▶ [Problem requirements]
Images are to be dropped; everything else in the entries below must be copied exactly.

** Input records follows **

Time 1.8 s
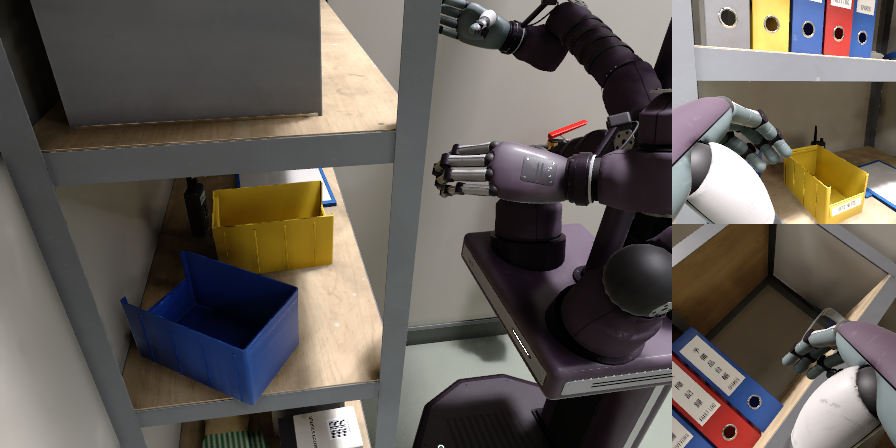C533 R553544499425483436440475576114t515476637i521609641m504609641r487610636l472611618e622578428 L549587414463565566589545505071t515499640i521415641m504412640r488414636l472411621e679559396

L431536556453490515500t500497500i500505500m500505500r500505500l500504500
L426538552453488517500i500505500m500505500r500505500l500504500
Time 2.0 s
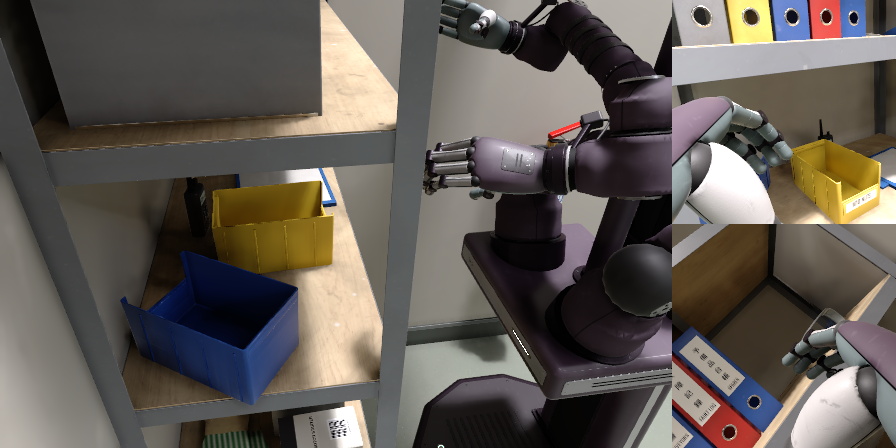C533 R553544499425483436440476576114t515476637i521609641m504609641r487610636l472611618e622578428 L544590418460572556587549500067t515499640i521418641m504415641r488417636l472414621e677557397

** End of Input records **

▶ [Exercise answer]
Time 1.8 s
C533 R553544499425483436440475576114t515476637i521609641m504609641r487610636l472611618e622578428 L549587414463565566589545505071t515499640i521415641m504412640r488414636l472411621e679559396

L431536556453490515500t500497500i500505500m500505500r500505500l500504500
L426538552453488517500i500505500m500505500r500505500l500504500
Time 2.0 s
C533 R553544499425483436440476576114t515476637i521609641m504609641r487610636l472611618e622578428 L544590418460572556587549500067t515499640i521418641m504415641r488417636l472414621e677557397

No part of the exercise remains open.